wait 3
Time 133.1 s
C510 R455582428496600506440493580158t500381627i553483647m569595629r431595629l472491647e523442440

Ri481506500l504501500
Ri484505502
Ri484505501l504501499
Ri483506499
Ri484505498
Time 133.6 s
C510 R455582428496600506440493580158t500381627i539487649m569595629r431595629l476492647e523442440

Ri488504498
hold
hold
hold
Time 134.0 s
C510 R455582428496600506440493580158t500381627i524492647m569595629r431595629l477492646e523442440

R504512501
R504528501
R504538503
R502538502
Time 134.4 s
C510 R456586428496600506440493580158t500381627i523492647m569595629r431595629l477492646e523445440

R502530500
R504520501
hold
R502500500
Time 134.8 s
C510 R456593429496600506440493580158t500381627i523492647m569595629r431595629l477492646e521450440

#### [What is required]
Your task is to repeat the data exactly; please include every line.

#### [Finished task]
wait 3
Time 133.1 s
C510 R455582428496600506440493580158t500381627i553483647m569595629r431595629l472491647e523442440

Ri481506500l504501500
Ri484505502
Ri484505501l504501499
Ri483506499
Ri484505498
Time 133.6 s
C510 R455582428496600506440493580158t500381627i539487649m569595629r431595629l476492647e523442440

Ri488504498
hold
hold
hold
Time 134.0 s
C510 R455582428496600506440493580158t500381627i524492647m569595629r431595629l477492646e523442440

R504512501
R504528501
R504538503
R502538502
Time 134.4 s
C510 R456586428496600506440493580158t500381627i523492647m569595629r431595629l477492646e523445440

R502530500
R504520501
hold
R502500500
Time 134.8 s
C510 R456593429496600506440493580158t500381627i523492647m569595629r431595629l477492646e521450440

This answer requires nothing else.